プロフィール:
1995年12月27日生まれ、米NY出身。その端正な顔立ちからアイドル的人気を博しているが、実は俳優としてもいま最注目、ファンのみならず映画関係者、ファッション業界からも絶賛されるトップ・スター、それがティモシー・シャラメだ。
『ロー&オーダー』(09)や『ロイヤルペインズ 〜救命医ハンク〜』(09〜16)などのTVシリーズで端役を演じ、ジェイソン・ライトマン監督の『ステイ・コネクテッド〜つながりたい僕らの世界』(14)で映画デビュー。クリストファー・ノーラン監督の『インターステラー』(14)ではマシュー・マコノヒー演じる主人公の息子(若い頃)を演じたシャラメ。そんな彼の名を一躍世に知らしめたのはルカ・グァダニーノ監督の『君の名前で僕を呼んで』(17)だ。同作での彼の圧倒的な美しさは多くの人に衝撃を与え、一気に人気若手俳優としてブレイクを果たした。さらに、アカデミー賞主演男優賞、ゴールデン・グローブ賞主演男優賞(ドラマ部門)にノミネートされるなど、その演技力も高く評価された。

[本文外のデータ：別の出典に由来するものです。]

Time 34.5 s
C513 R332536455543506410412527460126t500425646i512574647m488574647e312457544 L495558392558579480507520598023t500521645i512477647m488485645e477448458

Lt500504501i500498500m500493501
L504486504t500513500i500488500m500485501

以降、グレタ・ガーウィグ監督の『レディ・バード』(17)、『ストーリー・オブ・マイライフ/わたしの若草物語』(19)、ウェス・アンダーソン監督の『フレンチ・ディスパッチ ザ・リバティ、カンザス・イヴニング・サン別冊』(20)、ドゥニ・ヴィルヌーヴ監督の『DUNE/デューン 砂の惑星』(21)など作家性の強い監督と組み、作品選びにもこだわりを見せている。グァダニーノと再び組んだ『ボーンズ アンド オール』(22)では出演のみならずプロデュースも兼任。アイドル的人気に甘んじることなく、自らのキャリアをコントロールしようとする姿勢が見て取れる。
と、ここまでのキャリアの積み方が、とある人物にとてもよく似ていることに気づく。そのルックスから“王子様”的人気を得るも、その後のキャリア・コントロールを徹底してハリウッドにおいて独自の存在感を示すレオナルド・ディカプリオである。相通ずるものがあるのか、2人はプライベートでも親交が深いという。そんなディカプリオの助言に従って、シャラメは「ドラッグとスーパーヒーロー映画は絶対にやらない」と心に決めているらしい。また、アル・パチーノも「彼は素晴らしい俳優だ。それにルックスも最高だ」とシャラメを絶賛。『ヒート』続編で主人公ヴィンセントの若い頃を演じるのはシャラメがいい、と公の場でご指名までしている。
ファッション業界も彼を見過ごすわけがない。2023年5月から「ブルー ドゥ シャネル」のアンバサダーに就任。映画祭やプレミア、METガラでの彼のファッションは常に話題を呼ぶ。デザイナーのハイダー・アッカーマンとは親友同士で、彼の衣装を着てイベントに登壇することも多い。ファッション・アイコンとしての存在感も抜群なのである。
ジョニー・デップやブラッド・ピット、ディカプリオ以降、「ハリウッド・スターの不在」が言われて久しい昨今、シャラメは久々に登場した純然たるスターなのだ。そんな彼が主演最新作『ウォンカとチョコレート工場のはじまり』で演じるのは、ジョニー・デップがかつて演じたウィリー・ウォンカだ。歌って踊る表情豊かな劇中での彼の姿は、“憂いを帯びた美少年”的だったこれまでのイメージを覆す陽性に満ちていて、彼の新たな魅力が大きく花開いている。さらにその直後には、『デューン 砂の惑星 PART2』(24年公開予定)も控える。こちらはまさに“貴公子”役。突如戦乱に巻き込まれ、指導者として覚醒していく主人公の姿は、人気・実力ともにうなぎのぼりな現在のシャラメ本人の姿が重なる。この2作とともに、2023〜2024年、間違いなくティモシー・シャラメの時代が来ている。そう思わずにはいられない。